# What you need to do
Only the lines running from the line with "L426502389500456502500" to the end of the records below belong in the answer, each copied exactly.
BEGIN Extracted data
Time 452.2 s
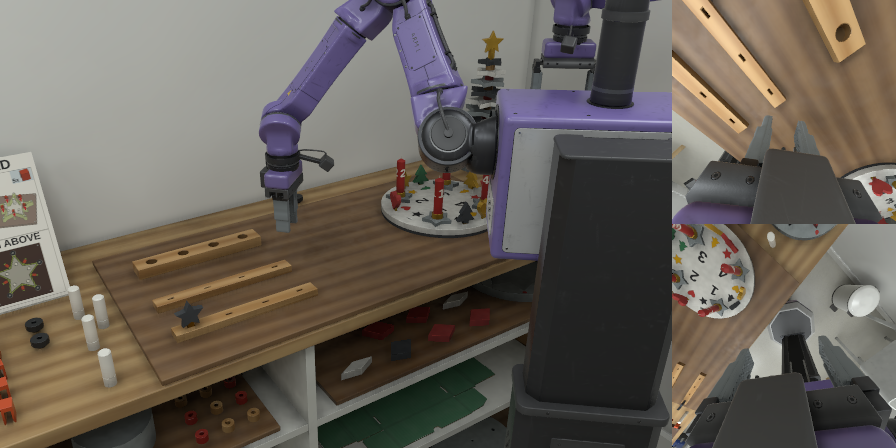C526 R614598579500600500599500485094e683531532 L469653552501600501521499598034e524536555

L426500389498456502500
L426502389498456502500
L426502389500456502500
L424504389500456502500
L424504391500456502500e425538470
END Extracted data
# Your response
L426502389500456502500
L424504389500456502500
L424504391500456502500e425538470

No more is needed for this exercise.